En effet, le déve­lop­pe­ment d’un tel point de vue a reçu comme il fal­lait s’y attendre un accueil « divers » autour de nous. En effet l’at­ti­tude domi­nante des anar­chistes vis à vis des mou­ve­ments colo­niaux était, sui­vant le cas, l’in­dif­fé­rence, la nos­tal­gie, le mépris

INDIFFERENCE sinon hos­ti­li­té aux nou­veaux États, aux nou­velles nations : « Un ou deux ou trente pays indé­pen­dants de plus ? Quelle impor­tance ? Ça ne change rien. Le pro­blème n’est pas là. La seule ques­tion c’est la sociale, les seules divi­sions : économiques ».

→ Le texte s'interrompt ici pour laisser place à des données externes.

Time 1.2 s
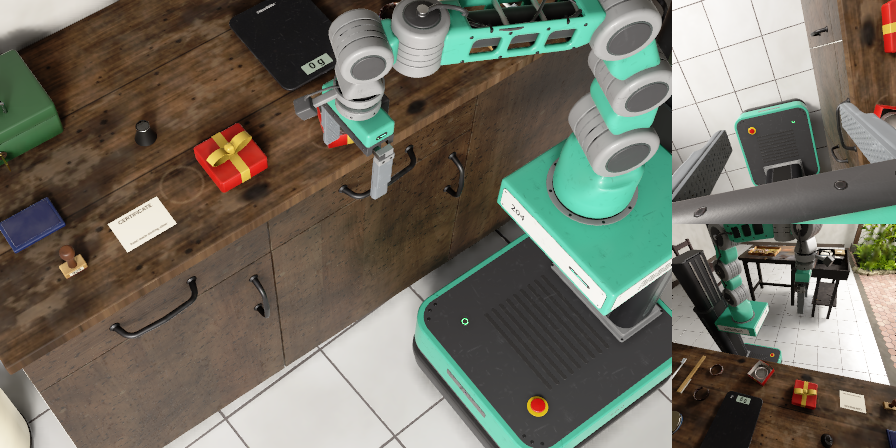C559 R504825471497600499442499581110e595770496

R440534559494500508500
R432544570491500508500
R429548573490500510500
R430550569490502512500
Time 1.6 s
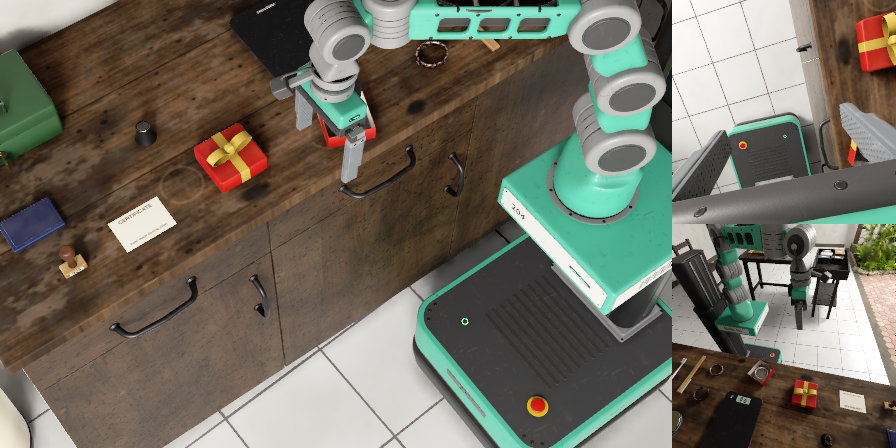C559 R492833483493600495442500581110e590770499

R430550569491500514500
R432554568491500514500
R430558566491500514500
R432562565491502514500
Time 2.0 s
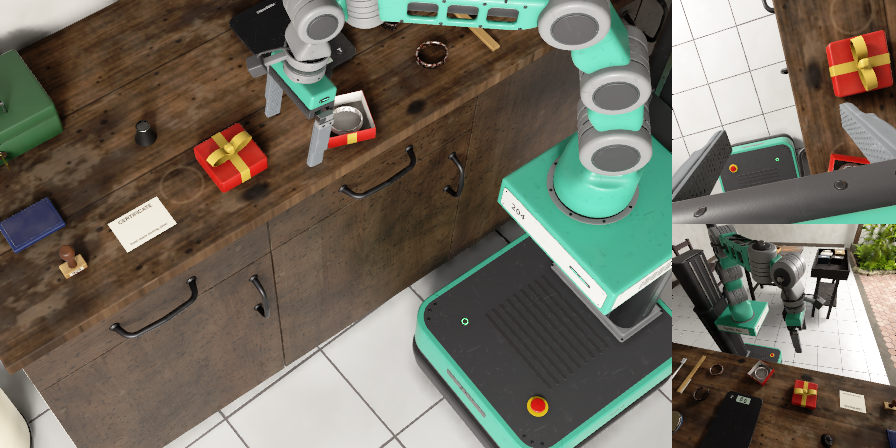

Si N.&R, rom­pait avec cette belle fier­té doc­tri­nale et pré­ten­dait s’in­té­res­ser aux chan­ge­ments actuels du monde ce n’é­tait pas par besoin d’é­va­sion ou d’exo­tisme, mais pour son­der la pro­fon­deur révo­lu­tion­naire de ce gigan­tesque mou­ve­ment his­to­rique. C’est pré­ci­sé­ment parce que tant de peuples changent de maîtres, troquent un occu­pant étran­ger contre une bour­geoi­sie natio­nale qu’il fal­lait essayer d’en com­prendre les rai­sons et d’en pré­sa­ger les conséquences :
– à l’é­chelle mon­diale : un regrou­pe­ment des pays par des impé­ria­lismes d’un type nou­veau plus faibles ou plus forts ? S’ap­puyant sur quelles classes ?
– sur le plan local : une nou­velle classe diri­geante ― plus faible ou plus forte ? Pour com­bien de temps ?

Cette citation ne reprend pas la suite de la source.